Open rakeshm75 opened 1 year ago
@nakengelhardt let's use this issue for further discussion on memory_libmap support
I had a look at the examples in https://github.com/QuickLogic-Corp/yosys-f4pga-plugins/tree/main/ql-qlf-plugin/tests/qlf_k6n10f, especially bram_tdp and bram_tdp_split, and I am confused by your definition of TDP mode. It seems that the input in bram_tdp.v describes a memory with two independent read ports and two independent write ports, so four ports total. But the output of the current synth_quicklogic
implementation is mapped to a memory with two read-write ports, and it looks like that will write to the read address if rce and wce are enabled simultaneously. This seems incompatible with the input code to me, am I misunderstanding something?
The basic TDP36K BRAM IP has only one addr port (no separate read address and write address): .CLK_A1_i .ADDR_A1_i .WEN_A1_i .BE_A1_i .REN_A1_i .WDATA_A1_i .RDATA_A1_o
In the mapping the read address & write address are multiplexed to port address based on read or write: (in brams_map.v file) assign PORT_A_ADDR = A1EN ? A1ADDR_TOTAL : (B1EN ? B1ADDR_TOTAL : 15'd0); assign PORT_B_ADDR = C1EN ? C1ADDR_TOTAL : (D1EN ? D1ADDR_TOTAL : 15'd0);
Yes, you are correct it would write to the read address when rce and wce are enabled simultaneously of the same port (A or B).
In that case, we won't be able to reuse the existing ql_bram_split
pass, I'll need to write a replacement. Can you confirm the exact limitations on the allowed combinations of setting the 8 mode parameters:
RMODE_A1_i
WMODE_A1_i
RMODE_A2_i
WMODE_A2_i
RMODE_B1_i
WMODE_B1_i
RMODE_B2_i
WMODE_B2_i
Which ones need to always be equal and which are allowed to be set to different values?
With 36K, RMODE_A1_i = WMODE_A1_i = RMODE_A2_i = WMODE_A2_i RMODE_B1_i = WMODE_B1_i = RMODE_B2_i = WMODE_B2_i With18K , RMODE_A1_i = WMODE_A1_i RMODE_B1_i = WMODE_B1_i RMODE_A2_i = WMODE_A2_i RMODE_B2_i = WMODE_B2_i
Thanks! In that case, should I also allow asymmetric ports in split mode, or will that be a problem for the downstream flow?
How should I deal with the attributes "rd_data_width" and "wr_data_width"? The names don't really make sense since the widths are per-port and each port can do read and write simultaneously. Are the timing differences only influenced by the port modes? Should it be something like port_a_width/port_b_width for 36k mode and port_a1_width/port_a2_width/port_b1_width/port_b2_width for split mode?

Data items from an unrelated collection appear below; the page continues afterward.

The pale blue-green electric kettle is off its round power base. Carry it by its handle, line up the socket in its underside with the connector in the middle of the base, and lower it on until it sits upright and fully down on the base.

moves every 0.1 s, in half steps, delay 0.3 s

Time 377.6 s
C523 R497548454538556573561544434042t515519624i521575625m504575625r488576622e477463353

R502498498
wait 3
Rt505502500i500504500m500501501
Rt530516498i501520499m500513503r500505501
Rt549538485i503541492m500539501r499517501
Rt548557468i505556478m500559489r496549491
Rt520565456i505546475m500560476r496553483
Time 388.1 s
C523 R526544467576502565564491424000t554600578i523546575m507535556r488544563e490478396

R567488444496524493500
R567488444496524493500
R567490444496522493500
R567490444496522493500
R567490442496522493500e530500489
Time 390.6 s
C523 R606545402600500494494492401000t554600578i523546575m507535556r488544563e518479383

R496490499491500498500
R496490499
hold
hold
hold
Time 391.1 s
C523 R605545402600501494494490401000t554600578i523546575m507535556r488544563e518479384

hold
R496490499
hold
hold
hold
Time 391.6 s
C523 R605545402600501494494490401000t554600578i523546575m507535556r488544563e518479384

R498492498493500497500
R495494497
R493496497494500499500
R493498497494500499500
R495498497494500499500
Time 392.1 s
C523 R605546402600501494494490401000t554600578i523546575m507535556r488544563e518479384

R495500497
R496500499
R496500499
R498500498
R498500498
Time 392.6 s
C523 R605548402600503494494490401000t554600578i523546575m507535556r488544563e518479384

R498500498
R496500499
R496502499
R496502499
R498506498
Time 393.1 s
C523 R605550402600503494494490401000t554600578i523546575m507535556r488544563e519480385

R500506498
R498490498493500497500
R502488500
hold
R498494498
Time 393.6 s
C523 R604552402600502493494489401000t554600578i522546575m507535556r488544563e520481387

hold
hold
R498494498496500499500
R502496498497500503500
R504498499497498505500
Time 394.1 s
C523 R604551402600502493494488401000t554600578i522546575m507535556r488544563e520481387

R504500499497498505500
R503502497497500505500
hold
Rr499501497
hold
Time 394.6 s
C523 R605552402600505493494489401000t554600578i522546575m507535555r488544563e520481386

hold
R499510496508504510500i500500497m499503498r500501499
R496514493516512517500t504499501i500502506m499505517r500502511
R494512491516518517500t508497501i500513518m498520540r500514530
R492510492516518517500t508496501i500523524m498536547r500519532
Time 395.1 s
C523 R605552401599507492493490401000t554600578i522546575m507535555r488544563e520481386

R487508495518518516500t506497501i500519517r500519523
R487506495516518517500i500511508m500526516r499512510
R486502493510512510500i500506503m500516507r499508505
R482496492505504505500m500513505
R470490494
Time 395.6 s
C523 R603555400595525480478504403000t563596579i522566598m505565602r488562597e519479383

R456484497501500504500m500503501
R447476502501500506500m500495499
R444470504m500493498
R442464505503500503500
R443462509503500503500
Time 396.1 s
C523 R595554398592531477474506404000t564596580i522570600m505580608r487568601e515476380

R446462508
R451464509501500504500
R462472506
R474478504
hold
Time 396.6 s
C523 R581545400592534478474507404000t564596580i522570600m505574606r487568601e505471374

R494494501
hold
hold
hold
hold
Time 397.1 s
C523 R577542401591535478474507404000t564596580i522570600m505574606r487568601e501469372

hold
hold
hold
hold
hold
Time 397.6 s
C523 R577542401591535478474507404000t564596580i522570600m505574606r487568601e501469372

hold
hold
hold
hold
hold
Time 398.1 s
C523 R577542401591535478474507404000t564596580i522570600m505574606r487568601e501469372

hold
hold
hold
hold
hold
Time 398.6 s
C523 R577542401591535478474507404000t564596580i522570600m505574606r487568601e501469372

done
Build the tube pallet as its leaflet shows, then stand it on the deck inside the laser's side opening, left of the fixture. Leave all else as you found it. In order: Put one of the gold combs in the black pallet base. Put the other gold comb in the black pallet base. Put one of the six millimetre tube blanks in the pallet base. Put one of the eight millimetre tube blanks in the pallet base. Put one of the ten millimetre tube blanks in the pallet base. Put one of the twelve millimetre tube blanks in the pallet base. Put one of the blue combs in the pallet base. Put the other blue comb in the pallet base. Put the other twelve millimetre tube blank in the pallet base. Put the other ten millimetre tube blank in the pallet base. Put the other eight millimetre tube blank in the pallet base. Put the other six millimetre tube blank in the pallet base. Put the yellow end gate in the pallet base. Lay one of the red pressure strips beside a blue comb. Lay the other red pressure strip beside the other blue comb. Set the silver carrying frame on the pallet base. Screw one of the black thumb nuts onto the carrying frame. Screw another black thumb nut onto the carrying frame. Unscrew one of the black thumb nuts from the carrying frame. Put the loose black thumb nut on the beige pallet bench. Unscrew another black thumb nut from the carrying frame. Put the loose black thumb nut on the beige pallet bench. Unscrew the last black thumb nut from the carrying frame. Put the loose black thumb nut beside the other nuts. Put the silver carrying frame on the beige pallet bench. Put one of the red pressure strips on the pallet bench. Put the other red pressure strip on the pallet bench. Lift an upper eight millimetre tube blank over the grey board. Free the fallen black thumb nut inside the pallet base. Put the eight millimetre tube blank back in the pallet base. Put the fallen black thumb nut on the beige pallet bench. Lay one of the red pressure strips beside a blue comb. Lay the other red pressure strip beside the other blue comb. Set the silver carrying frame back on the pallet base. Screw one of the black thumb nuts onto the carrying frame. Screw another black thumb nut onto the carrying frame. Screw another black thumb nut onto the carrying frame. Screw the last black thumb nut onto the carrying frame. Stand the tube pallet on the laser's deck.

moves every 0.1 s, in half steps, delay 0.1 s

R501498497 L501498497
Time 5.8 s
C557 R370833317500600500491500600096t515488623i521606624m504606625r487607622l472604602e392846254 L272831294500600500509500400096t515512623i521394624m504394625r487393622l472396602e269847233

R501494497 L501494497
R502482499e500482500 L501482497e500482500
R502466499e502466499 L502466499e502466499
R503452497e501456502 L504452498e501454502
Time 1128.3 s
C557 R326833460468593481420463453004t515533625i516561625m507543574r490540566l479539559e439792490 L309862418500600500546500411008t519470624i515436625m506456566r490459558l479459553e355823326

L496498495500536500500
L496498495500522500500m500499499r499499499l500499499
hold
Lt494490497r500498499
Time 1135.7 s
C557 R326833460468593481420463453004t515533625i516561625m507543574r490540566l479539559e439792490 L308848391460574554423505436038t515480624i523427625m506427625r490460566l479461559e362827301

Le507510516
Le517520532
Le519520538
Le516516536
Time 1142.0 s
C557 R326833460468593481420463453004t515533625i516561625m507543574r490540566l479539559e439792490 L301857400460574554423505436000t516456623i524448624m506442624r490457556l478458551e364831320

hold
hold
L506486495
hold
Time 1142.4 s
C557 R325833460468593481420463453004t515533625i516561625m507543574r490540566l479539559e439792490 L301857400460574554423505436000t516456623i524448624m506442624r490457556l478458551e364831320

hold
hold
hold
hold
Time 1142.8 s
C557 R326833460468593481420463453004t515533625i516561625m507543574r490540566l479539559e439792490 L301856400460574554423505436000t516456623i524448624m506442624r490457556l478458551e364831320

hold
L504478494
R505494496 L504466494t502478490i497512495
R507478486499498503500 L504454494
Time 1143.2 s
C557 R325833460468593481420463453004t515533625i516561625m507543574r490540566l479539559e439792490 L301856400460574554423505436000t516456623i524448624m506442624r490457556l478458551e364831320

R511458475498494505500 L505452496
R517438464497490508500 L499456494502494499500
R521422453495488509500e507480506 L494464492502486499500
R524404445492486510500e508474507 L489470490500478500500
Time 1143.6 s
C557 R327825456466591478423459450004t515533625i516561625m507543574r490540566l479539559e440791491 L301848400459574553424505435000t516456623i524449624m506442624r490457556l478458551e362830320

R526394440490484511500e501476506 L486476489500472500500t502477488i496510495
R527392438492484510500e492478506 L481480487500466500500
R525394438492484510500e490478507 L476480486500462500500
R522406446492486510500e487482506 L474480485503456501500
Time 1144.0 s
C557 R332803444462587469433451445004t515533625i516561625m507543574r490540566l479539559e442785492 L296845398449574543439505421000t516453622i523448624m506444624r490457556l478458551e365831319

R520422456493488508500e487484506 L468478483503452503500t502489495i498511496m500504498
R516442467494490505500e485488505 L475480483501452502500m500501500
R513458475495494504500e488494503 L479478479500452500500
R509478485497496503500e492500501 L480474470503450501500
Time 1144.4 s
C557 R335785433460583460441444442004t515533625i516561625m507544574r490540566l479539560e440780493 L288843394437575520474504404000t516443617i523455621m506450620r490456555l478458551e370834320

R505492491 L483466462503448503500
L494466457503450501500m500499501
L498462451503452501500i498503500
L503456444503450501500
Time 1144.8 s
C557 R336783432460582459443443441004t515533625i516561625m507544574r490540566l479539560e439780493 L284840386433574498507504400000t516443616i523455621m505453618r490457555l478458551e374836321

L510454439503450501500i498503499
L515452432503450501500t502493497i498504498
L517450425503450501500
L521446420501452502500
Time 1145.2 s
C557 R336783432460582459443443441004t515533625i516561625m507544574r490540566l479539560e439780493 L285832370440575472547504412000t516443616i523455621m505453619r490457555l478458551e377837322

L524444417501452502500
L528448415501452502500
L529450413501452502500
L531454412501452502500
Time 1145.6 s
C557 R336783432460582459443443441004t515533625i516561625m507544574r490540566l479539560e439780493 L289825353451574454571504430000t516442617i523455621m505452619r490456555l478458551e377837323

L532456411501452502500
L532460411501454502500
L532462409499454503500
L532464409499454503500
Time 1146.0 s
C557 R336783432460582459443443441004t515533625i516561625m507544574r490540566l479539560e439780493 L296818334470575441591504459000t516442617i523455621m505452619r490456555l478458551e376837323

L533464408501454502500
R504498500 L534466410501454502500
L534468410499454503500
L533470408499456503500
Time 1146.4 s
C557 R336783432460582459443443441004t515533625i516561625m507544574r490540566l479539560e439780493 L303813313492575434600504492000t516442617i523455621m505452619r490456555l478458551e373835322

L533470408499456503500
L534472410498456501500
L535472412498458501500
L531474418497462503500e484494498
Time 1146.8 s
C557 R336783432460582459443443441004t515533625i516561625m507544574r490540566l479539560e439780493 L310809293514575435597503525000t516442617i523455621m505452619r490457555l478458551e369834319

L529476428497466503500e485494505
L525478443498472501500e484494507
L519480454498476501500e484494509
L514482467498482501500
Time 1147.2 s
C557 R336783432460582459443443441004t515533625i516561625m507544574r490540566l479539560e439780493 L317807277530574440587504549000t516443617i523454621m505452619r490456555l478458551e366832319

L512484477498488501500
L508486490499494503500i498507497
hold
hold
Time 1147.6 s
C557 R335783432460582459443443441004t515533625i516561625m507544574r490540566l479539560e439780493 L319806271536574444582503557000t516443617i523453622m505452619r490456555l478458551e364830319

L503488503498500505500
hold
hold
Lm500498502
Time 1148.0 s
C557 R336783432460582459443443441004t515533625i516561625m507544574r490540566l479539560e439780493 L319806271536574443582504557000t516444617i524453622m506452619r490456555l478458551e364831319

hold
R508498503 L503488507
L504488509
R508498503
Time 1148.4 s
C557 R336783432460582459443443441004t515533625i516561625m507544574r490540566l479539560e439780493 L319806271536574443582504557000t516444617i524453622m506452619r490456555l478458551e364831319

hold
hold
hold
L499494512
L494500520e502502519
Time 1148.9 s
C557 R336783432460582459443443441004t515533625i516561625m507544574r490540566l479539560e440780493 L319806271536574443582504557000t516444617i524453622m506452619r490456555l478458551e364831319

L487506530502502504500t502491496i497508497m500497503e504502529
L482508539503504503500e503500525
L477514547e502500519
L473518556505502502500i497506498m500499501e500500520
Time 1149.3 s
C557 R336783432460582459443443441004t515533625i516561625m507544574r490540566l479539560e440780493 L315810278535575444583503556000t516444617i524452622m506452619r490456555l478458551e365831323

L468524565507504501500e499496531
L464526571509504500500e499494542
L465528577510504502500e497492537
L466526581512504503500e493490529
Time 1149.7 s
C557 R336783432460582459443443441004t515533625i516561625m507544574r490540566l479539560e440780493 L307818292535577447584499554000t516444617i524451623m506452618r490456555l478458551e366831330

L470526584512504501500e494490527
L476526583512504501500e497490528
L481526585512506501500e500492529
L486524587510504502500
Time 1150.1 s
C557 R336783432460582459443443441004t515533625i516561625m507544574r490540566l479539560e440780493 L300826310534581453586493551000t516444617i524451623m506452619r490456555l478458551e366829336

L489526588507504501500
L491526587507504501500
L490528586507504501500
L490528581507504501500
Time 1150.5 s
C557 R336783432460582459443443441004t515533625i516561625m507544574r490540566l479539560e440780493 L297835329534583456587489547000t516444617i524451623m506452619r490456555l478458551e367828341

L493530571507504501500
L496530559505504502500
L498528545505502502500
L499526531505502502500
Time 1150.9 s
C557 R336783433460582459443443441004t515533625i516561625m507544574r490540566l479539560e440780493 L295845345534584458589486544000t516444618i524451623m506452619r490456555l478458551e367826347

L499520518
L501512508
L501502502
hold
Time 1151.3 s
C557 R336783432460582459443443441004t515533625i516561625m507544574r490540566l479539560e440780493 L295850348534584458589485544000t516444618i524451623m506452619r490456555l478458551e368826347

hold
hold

Yes, we should allow asymmetric ports in split mode as well (18K bram).
For SPRAM, one of the port was tied as write port and other port as read port, that the reason the attributes were named "rd_data_width" & "wr_data_width". But as you said each port can do a read and write, it would be appropriate have the attributes named based on ports, as you mentioned above port_a_width/port_b_width for 36k mode and port_a1_width/ port_a2_width/port_b1_width/port_b2_width for split mode.
Only for the FIFO's there is a restriction that the write port (Push) will always be tied to Port A and the read port (pop) will always be tied to Port B, as the FIFO flags are tied to the Port A read data port. Anyways, inferencing is not supported for FIFO's only FIFO instantiation is supported.
Timing difference is influenced by port widths, split/nonsplit and fifo modes.
One question, earlier you mentioned that we won't be able to reuse the existing ql_bram_split pass and you would write a replacement, so if a designer writes a dual port ram like the one in bram_tdp and bram_tdp_split (with separate read and write address each port) would it be inferred ?
No, I think those descriptions would require a primitive with at least 3 ports (2 write + 1 read) to map the semantics. An additional read port could be created with duplication, but there's no way to create more write ports than the primitive has, and if both are used to write then there is no port left over to read...
Ok, understood.
I've gone through the existing tests and rewritten the modules that infer memory with the patterns that memory_libmap expects. However the manually instantiated modules still use the old code path (bram_map.v + bram_final_map.v) which now has some issues as a) they are not considered as candidates for merging two 18k blocks in split mode, and b) they still use the rd_data_width/wr_data_width attributes vs the port_a_width/port_b_width. How would you like to handle this? Are all of the modules like BRAM2x18_TDP considered user-facing primitives that should continue to be supported?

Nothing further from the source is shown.